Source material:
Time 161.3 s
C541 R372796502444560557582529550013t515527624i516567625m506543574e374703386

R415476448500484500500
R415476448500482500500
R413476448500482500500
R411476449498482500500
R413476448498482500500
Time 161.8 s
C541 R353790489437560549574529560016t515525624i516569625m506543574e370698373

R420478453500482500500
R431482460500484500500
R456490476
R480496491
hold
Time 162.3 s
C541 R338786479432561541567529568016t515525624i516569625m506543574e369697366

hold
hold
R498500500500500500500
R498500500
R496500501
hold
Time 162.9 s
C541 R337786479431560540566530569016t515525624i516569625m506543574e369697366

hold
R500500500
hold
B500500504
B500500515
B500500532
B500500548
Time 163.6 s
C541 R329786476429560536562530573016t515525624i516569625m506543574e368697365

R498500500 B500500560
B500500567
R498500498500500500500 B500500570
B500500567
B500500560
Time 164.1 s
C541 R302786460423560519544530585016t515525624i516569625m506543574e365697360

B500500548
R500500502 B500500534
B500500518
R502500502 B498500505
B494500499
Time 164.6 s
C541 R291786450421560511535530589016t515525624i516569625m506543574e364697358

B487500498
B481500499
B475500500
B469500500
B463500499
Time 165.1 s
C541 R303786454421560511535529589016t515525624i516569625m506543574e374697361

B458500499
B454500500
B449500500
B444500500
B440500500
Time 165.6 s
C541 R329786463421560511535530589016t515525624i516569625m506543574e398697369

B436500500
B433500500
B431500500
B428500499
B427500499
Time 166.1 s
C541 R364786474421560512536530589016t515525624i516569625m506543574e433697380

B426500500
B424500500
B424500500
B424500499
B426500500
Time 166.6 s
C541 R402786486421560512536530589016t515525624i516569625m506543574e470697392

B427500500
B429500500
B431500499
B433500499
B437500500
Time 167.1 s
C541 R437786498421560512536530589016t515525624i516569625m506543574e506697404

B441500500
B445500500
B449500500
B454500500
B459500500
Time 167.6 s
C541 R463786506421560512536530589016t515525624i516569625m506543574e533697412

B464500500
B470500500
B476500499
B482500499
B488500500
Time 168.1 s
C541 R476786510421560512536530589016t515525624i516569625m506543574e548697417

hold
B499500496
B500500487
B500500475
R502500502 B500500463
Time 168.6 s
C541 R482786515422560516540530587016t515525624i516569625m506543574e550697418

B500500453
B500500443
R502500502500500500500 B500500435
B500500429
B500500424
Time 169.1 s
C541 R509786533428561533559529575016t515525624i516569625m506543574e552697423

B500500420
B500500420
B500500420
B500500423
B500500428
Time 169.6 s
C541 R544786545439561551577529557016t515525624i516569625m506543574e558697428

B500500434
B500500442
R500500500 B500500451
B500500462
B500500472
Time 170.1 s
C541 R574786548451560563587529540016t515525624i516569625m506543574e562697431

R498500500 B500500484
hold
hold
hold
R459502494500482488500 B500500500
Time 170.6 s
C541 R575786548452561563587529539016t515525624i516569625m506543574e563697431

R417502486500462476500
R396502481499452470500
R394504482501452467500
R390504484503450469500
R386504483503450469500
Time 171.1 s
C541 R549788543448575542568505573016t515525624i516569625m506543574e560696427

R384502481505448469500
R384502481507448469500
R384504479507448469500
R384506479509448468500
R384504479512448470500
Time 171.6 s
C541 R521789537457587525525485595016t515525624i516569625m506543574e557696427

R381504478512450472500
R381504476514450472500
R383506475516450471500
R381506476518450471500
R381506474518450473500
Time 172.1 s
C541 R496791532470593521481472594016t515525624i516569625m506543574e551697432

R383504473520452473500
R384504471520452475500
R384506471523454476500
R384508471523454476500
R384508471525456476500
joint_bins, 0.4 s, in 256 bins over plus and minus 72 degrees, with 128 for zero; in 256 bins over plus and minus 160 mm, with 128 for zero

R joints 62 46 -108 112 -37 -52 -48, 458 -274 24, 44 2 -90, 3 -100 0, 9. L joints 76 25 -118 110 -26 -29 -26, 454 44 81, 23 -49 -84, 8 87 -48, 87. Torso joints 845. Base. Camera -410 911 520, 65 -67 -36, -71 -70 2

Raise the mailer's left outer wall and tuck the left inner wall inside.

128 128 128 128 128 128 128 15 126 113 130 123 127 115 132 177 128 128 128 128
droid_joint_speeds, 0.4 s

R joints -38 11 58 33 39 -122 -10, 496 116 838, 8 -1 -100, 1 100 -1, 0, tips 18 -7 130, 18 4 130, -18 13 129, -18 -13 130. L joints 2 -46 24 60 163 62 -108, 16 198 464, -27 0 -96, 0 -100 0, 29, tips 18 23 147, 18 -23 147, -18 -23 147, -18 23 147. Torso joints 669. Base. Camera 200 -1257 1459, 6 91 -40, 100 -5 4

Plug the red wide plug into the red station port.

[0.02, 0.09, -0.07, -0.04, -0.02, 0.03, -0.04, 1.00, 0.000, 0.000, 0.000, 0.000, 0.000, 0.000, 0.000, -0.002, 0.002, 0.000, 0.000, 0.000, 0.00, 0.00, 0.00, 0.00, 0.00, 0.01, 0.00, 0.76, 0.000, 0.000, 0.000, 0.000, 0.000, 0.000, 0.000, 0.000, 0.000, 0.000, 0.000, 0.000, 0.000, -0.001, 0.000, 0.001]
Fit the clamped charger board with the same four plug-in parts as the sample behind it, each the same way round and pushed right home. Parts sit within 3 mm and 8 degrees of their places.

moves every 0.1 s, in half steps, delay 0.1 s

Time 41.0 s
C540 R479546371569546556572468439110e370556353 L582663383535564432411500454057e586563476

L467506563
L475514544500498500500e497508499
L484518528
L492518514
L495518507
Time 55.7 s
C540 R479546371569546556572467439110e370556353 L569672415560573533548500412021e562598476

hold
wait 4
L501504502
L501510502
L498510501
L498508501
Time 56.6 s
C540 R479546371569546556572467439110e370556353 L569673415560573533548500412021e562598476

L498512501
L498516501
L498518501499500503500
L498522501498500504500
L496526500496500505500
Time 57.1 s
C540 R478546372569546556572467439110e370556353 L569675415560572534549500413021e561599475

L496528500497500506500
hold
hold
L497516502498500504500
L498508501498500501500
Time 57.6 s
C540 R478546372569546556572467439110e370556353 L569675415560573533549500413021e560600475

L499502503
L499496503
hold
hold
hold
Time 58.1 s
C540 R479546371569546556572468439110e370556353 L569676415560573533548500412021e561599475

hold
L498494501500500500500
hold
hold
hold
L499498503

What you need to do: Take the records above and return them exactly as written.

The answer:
Time 161.3 s
C541 R372796502444560557582529550013t515527624i516567625m506543574e374703386

R415476448500484500500
R415476448500482500500
R413476448500482500500
R411476449498482500500
R413476448498482500500
Time 161.8 s
C541 R353790489437560549574529560016t515525624i516569625m506543574e370698373

R420478453500482500500
R431482460500484500500
R456490476
R480496491
hold
Time 162.3 s
C541 R338786479432561541567529568016t515525624i516569625m506543574e369697366

hold
hold
R498500500500500500500
R498500500
R496500501
hold
Time 162.9 s
C541 R337786479431560540566530569016t515525624i516569625m506543574e369697366

hold
R500500500
hold
B500500504
B500500515
B500500532
B500500548
Time 163.6 s
C541 R329786476429560536562530573016t515525624i516569625m506543574e368697365

R498500500 B500500560
B500500567
R498500498500500500500 B500500570
B500500567
B500500560
Time 164.1 s
C541 R302786460423560519544530585016t515525624i516569625m506543574e365697360

B500500548
R500500502 B500500534
B500500518
R502500502 B498500505
B494500499
Time 164.6 s
C541 R291786450421560511535530589016t515525624i516569625m506543574e364697358

B487500498
B481500499
B475500500
B469500500
B463500499
Time 165.1 s
C541 R303786454421560511535529589016t515525624i516569625m506543574e374697361

B458500499
B454500500
B449500500
B444500500
B440500500
Time 165.6 s
C541 R329786463421560511535530589016t515525624i516569625m506543574e398697369

B436500500
B433500500
B431500500
B428500499
B427500499
Time 166.1 s
C541 R364786474421560512536530589016t515525624i516569625m506543574e433697380

B426500500
B424500500
B424500500
B424500499
B426500500
Time 166.6 s
C541 R402786486421560512536530589016t515525624i516569625m506543574e470697392

B427500500
B429500500
B431500499
B433500499
B437500500
Time 167.1 s
C541 R437786498421560512536530589016t515525624i516569625m506543574e506697404

B441500500
B445500500
B449500500
B454500500
B459500500
Time 167.6 s
C541 R463786506421560512536530589016t515525624i516569625m506543574e533697412

B464500500
B470500500
B476500499
B482500499
B488500500
Time 168.1 s
C541 R476786510421560512536530589016t515525624i516569625m506543574e548697417

hold
B499500496
B500500487
B500500475
R502500502 B500500463
Time 168.6 s
C541 R482786515422560516540530587016t515525624i516569625m506543574e550697418

B500500453
B500500443
R502500502500500500500 B500500435
B500500429
B500500424
Time 169.1 s
C541 R509786533428561533559529575016t515525624i516569625m506543574e552697423

B500500420
B500500420
B500500420
B500500423
B500500428
Time 169.6 s
C541 R544786545439561551577529557016t515525624i516569625m506543574e558697428

B500500434
B500500442
R500500500 B500500451
B500500462
B500500472
Time 170.1 s
C541 R574786548451560563587529540016t515525624i516569625m506543574e562697431

R498500500 B500500484
hold
hold
hold
R459502494500482488500 B500500500
Time 170.6 s
C541 R575786548452561563587529539016t515525624i516569625m506543574e563697431

R417502486500462476500
R396502481499452470500
R394504482501452467500
R390504484503450469500
R386504483503450469500
Time 171.1 s
C541 R549788543448575542568505573016t515525624i516569625m506543574e560696427

R384502481505448469500
R384502481507448469500
R384504479507448469500
R384506479509448468500
R384504479512448470500
Time 171.6 s
C541 R521789537457587525525485595016t515525624i516569625m506543574e557696427

R381504478512450472500
R381504476514450472500
R383506475516450471500
R381506476518450471500
R381506474518450473500
Time 172.1 s
C541 R496791532470593521481472594016t515525624i516569625m506543574e551697432

R383504473520452473500
R384504471520452475500
R384506471523454476500
R384508471523454476500
R384508471525456476500
joint_bins, 0.4 s, in 256 bins over plus and minus 72 degrees, with 128 for zero; in 256 bins over plus and minus 160 mm, with 128 for zero

R joints 62 46 -108 112 -37 -52 -48, 458 -274 24, 44 2 -90, 3 -100 0, 9. L joints 76 25 -118 110 -26 -29 -26, 454 44 81, 23 -49 -84, 8 87 -48, 87. Torso joints 845. Base. Camera -410 911 520, 65 -67 -36, -71 -70 2

Raise the mailer's left outer wall and tuck the left inner wall inside.

128 128 128 128 128 128 128 15 126 113 130 123 127 115 132 177 128 128 128 128
droid_joint_speeds, 0.4 s

R joints -38 11 58 33 39 -122 -10, 496 116 838, 8 -1 -100, 1 100 -1, 0, tips 18 -7 130, 18 4 130, -18 13 129, -18 -13 130. L joints 2 -46 24 60 163 62 -108, 16 198 464, -27 0 -96, 0 -100 0, 29, tips 18 23 147, 18 -23 147, -18 -23 147, -18 23 147. Torso joints 669. Base. Camera 200 -1257 1459, 6 91 -40, 100 -5 4

Plug the red wide plug into the red station port.

[0.02, 0.09, -0.07, -0.04, -0.02, 0.03, -0.04, 1.00, 0.000, 0.000, 0.000, 0.000, 0.000, 0.000, 0.000, -0.002, 0.002, 0.000, 0.000, 0.000, 0.00, 0.00, 0.00, 0.00, 0.00, 0.01, 0.00, 0.76, 0.000, 0.000, 0.000, 0.000, 0.000, 0.000, 0.000, 0.000, 0.000, 0.000, 0.000, 0.000, 0.000, -0.001, 0.000, 0.001]
Fit the clamped charger board with the same four plug-in parts as the sample behind it, each the same way round and pushed right home. Parts sit within 3 mm and 8 degrees of their places.

moves every 0.1 s, in half steps, delay 0.1 s

Time 41.0 s
C540 R479546371569546556572468439110e370556353 L582663383535564432411500454057e586563476

L467506563
L475514544500498500500e497508499
L484518528
L492518514
L495518507
Time 55.7 s
C540 R479546371569546556572467439110e370556353 L569672415560573533548500412021e562598476

hold
wait 4
L501504502
L501510502
L498510501
L498508501
Time 56.6 s
C540 R479546371569546556572467439110e370556353 L569673415560573533548500412021e562598476

L498512501
L498516501
L498518501499500503500
L498522501498500504500
L496526500496500505500
Time 57.1 s
C540 R478546372569546556572467439110e370556353 L569675415560572534549500413021e561599475

L496528500497500506500
hold
hold
L497516502498500504500
L498508501498500501500
Time 57.6 s
C540 R478546372569546556572467439110e370556353 L569675415560573533549500413021e560600475

L499502503
L499496503
hold
hold
hold
Time 58.1 s
C540 R479546371569546556572468439110e370556353 L569676415560573533548500412021e561599475

hold
L498494501500500500500
hold
hold
hold
L499498503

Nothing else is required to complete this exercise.